As Ruffin was writing the book, he learned of jazz writers with the same interest in baseball he has.

“For some reason, especially in the ’70s and ’80s, Chicago was a center of jazz criticism,” says Ruffin, who names Cubs leftfielder Billy Williams as his favorite baseball player ever. “More than 75% of them were also big baseball fans. There’s a lot of improvising in baseball. You don’t see one person — a collection of people, but it’s always one person soloing. It’s either the pitcher with the ball or the batter, and it takes a collective of people to get through the whole thing.”

Ruffin had a 25-year run in radio at WBEZ-FM (91.5), WDCB-FM (90.9), the old WBEE-AM (1570) and the old WNUA-FM (95.5) as well as having been a cultural correspondent for WTTW-Channel 11 and a freelance music writer for the Sun-Times.

He says jazz and baseball both have a problem winning the interest of millennials of color.

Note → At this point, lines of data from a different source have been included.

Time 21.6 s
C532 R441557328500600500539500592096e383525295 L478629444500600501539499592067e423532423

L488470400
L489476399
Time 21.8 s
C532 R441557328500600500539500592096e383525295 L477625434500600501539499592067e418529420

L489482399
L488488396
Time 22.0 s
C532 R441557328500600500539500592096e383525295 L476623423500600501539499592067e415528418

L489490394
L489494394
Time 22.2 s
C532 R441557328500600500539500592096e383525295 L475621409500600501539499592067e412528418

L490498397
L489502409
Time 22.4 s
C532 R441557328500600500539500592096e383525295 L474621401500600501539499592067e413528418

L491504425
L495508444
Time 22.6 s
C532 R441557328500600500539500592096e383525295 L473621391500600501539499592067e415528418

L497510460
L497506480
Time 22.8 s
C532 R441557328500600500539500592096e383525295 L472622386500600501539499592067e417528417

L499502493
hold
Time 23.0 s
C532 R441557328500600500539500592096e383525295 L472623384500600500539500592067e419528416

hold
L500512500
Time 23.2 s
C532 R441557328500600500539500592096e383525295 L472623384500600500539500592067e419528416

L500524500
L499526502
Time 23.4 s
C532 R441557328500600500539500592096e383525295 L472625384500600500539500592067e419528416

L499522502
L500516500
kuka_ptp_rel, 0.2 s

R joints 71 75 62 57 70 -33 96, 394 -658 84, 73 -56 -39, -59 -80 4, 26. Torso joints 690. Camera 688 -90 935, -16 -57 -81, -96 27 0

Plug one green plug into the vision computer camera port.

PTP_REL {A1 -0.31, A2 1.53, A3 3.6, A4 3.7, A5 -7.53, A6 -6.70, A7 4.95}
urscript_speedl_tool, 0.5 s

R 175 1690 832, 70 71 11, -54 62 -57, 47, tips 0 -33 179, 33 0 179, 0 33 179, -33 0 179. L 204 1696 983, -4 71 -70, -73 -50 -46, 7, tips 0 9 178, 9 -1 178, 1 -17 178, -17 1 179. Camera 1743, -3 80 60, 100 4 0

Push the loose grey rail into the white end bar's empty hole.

“They’re having a hard problem with minority kids because soccer and basketball are so much cheaper to do in the neighborhood,” he says. “And I think both of these genres are looking at a point where they could lose their audience if they don’t do something. Although jazz is coming back, and young kids always find jazz, so it is coming back a bit now. Baseball could be in trouble.”

Ruffin hopes his book can be an impetus for people to take a look at themselves, see their own biases and find ways to get past them.

“I would love for the world to get along better, and there are so many things through history that have impeded that,” he says. “I just want to show some of those things in a fun, historical kind of way — those things that have impeded us, how we can look to ourselves, and how to make it better.”